まず、解剖顕微鏡下でパラフィン紙の上にフォーマルで固定されたマウスの目を置きます。一対のマイクロ鉗子で、筋肉と視神経の残骸を保持します。次に、角膜が片側を向くように目を向けます。
次に、外科用ブレードを使用して、リンバスの後ろと平行に1〜2ミリメートルの長さの切開を行います。前眼部が後端から分離するまで、目を所定の位置に保持しながら、ブレードで下向きの力を加えます。次に、前眼部とレンズを廃棄します。
後部をPBSで満たされた6センチメートルの皿に移します。マイクロスパチュラを使用して網膜をすくい取り、同時にマイクロ鉗子で視神経を保持します。網膜をすすぐには、網膜を二重蒸留水で満たされた6つのウェルがある12ウェルプレートのウェルに移します。
P1000ピペットを使用して、網膜に隣接する水を慎重に上下にピペットで動かし、水を吹き付けて穏やかに攪拌します。次に、倒立ガラスピペットを使用して、網膜を2番目のウェルに移します。網膜を消化するには、すすぎた網膜を倒立ガラスピペット付きの12ウェルプレートのトリプシン溶液に移します。
トリプシンを染み込ませたP200ピペットチップを視神経の中央に配置します。次に、血管ネットワーク全体をゆっくりと上下にピペットで動かし、非血管組織を解離します。次に、トリプシンであらかじめすすいだ逆ガラスピペットを使用して、網膜血管系を6ウェルプレート内の二重蒸留水を含むウェルに移します。
プレートを回転させ、逆トリプシンすすぎガラスピペットで血管系を上下にピペットで動かし、残っている非血管組織を除去します。網膜血管系を荷電した表面顕微鏡スライド上のマークされた領域の中心に慎重に移します。次に、P200ピペットを使用して、一方の端から余分な水分を慎重に取り除きます。

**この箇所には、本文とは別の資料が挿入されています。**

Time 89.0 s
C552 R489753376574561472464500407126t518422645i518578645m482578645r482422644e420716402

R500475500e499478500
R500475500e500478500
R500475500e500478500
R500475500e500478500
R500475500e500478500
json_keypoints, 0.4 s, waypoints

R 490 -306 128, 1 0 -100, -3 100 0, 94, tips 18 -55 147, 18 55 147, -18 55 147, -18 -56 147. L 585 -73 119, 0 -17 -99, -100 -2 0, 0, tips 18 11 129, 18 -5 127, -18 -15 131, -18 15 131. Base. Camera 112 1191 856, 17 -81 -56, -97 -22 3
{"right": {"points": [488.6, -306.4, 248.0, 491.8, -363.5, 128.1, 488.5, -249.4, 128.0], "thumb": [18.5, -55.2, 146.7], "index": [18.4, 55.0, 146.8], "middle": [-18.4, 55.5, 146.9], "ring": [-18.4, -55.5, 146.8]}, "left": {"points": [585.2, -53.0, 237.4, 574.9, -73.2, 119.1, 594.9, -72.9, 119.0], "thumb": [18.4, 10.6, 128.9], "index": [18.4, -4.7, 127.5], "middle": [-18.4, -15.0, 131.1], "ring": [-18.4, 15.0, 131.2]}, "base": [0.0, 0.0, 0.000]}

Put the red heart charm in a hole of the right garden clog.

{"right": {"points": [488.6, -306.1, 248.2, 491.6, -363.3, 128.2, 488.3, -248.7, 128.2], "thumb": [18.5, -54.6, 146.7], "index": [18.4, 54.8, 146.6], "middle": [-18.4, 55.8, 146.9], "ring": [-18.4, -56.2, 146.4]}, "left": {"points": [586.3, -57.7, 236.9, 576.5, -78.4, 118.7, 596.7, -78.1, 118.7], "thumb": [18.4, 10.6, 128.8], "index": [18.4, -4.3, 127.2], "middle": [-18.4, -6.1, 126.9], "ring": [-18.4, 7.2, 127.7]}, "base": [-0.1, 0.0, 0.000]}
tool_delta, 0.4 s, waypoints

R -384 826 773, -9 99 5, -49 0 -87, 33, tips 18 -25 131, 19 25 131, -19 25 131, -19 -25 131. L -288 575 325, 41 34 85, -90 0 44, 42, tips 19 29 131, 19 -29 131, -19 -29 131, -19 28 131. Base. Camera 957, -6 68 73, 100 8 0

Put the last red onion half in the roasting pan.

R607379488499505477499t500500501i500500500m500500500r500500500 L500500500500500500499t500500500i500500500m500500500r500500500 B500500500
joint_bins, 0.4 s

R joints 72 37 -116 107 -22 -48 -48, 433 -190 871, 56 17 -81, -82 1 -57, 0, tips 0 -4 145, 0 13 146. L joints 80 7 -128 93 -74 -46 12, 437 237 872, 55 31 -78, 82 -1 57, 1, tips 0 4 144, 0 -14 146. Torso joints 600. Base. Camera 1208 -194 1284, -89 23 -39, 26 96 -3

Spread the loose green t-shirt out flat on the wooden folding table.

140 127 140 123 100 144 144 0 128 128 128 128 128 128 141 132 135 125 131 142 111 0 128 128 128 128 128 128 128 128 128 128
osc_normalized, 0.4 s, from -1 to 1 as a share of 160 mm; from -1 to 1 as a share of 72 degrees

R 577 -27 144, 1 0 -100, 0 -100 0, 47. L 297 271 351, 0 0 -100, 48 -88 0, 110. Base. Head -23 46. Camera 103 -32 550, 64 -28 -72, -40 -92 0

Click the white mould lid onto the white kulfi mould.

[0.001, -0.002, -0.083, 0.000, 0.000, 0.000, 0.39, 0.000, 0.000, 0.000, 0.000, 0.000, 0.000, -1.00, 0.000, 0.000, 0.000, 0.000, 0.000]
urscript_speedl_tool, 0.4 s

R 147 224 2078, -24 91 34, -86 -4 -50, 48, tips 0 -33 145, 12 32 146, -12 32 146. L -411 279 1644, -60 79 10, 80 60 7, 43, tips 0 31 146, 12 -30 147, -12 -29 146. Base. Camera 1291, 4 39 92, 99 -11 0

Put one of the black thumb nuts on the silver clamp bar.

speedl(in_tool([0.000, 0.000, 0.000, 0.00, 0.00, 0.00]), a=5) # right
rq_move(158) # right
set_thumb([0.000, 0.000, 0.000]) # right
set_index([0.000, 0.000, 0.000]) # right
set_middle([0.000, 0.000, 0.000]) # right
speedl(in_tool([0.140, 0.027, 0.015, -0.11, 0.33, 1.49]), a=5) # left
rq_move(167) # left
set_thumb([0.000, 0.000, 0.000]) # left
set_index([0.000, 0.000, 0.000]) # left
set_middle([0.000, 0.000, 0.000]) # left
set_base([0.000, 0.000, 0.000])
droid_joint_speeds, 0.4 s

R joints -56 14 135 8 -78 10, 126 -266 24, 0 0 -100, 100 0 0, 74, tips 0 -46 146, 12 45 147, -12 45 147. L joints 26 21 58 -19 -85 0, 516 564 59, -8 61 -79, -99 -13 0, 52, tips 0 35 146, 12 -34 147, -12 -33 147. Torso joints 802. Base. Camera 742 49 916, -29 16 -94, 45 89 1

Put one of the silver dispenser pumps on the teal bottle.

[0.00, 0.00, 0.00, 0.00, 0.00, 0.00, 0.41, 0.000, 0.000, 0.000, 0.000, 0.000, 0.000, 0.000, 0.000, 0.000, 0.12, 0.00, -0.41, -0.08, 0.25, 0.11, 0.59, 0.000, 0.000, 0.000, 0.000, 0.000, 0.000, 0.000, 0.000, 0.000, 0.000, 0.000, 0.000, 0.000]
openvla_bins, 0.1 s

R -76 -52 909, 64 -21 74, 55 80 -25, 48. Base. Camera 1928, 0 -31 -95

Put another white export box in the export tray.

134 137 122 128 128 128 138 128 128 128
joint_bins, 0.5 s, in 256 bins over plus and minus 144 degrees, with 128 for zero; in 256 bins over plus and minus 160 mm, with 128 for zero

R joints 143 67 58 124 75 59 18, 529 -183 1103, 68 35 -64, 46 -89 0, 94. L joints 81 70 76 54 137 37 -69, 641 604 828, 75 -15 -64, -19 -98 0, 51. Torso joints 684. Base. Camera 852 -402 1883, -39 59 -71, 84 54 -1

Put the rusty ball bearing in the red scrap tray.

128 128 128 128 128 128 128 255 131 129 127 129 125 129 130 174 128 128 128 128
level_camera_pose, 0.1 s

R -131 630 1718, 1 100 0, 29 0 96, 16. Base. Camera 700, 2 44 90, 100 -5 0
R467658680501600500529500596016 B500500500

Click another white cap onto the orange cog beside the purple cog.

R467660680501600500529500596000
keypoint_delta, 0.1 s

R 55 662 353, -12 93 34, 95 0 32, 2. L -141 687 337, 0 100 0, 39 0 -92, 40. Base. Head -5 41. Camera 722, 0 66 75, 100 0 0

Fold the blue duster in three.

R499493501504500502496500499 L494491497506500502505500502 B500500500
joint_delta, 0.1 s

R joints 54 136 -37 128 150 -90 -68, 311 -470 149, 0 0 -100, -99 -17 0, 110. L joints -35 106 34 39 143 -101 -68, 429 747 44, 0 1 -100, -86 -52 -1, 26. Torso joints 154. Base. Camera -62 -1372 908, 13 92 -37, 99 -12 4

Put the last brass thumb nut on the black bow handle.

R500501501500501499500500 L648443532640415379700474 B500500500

スライドを前面に近いバイオセーフティキャビネットに置き、残留水を蒸発させます。血管系がほぼ乾いたら、位相差顕微鏡で移します。P200ピペットを使用して、マークされた領域の片側に二重蒸留水をゆっくりと追加し、血管系を慎重に再水和します。
単離された網膜血管系の固定により、AFM測定に適した構造的に堅牢で十分に耐久性のある組織が得られました。対照的に、固定されていない眼または一時的に固定された眼から分離された網膜血管は断片化して崩壊しました。